Film

Ignobility: Gimme Danger

by / Nov. 2, 2016 12am EST

The cameraman in the first interview clip we see tells us that “We are interrogating Jim Osterberg about The Stooges, the greatest rock and roll band ever.” You likely know Jim better as Iggy Pop, and if you need to be told that said Stooges are not Curly, Larry and Moe but rather the band that came out of Ann Arbor, Michigan in the late 1960s, then this is not the movie for you.

That cameraman is Jim Jarmusch, paying tribute to one of his lifelong heroes. Unlike his previous music documentary, Year of the Horse, which chronicled Neil Young’s mid-1990s reunion tour with Crazy Horse, Gimme Danger is short on music and long on reminiscences, mostly from Iggy but also from Ron Asheton, Scott Asheton, James Williamson, Steve Mackay and Mike Watt. Presumably this is because there isn’t a whole lot of live footage featuring the original band in the late 1960s and early 1970s. And while Jarmusch works in as much performance film as he can, it’s clear that watching Iggy and the Stooges on film isn’t much of a substitute for seeing them live in the day.

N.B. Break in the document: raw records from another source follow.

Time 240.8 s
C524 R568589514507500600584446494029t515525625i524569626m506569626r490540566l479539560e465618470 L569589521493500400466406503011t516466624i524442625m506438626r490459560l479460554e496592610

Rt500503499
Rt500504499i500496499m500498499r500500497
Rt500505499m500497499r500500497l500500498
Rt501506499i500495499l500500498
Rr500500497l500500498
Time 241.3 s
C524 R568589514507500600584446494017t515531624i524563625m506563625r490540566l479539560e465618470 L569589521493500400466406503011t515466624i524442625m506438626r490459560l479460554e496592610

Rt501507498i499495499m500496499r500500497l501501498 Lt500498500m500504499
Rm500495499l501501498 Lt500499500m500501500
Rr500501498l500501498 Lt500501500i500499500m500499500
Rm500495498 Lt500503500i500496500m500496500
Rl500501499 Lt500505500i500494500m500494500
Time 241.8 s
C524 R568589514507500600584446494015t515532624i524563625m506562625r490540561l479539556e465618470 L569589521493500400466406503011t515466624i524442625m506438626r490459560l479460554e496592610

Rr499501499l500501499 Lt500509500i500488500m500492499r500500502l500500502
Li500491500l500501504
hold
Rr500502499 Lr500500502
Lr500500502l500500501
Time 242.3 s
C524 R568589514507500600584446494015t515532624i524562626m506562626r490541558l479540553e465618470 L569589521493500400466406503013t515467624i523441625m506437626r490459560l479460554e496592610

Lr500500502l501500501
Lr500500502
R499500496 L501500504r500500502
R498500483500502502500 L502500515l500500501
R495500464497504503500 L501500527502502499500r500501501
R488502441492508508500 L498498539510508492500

Those last three words are key. In the early 1970s, the world hadn’t seen a band like this, influenced as much by free jazz and Harry Partch as by Chuck Berry or Bo Diddley. But to call them the first punk band doesn’t entirely do them justice: that they weren’t just interested in being loud and obnoxious is the biggest takeaway non-fans will get from Gimme Danger. (In an old interview clip, Iggy talks about the difference between Dionysic and Apollonian art.)

This could be why Jarmusch seems to slight the behavior that made Iggy, without whom the band likely never would have played outside of Michigan, such a riveting front man: his fearless, even stupid onstage behavior, which included such physically ruinous activities as diving into the audience and rolling bare-chested on broken glass.

That Iggy is substantially more genial and witty than his fearsome stage performances would indicate is by now well established. Still, he’s the best reason to see the film if you’re not a Stoogephile. His memories of a warm childhood are touching (when you live in a trailer with your parents and they let you take over the living room as a space for your drum rehearsals, you know they love you). And he’s nothing if not sincere, but never pompous. Gimme Danger is a love letter from a fan: it avoids a lot of nasty details, but makes you feel that you didn’t really need them anyway.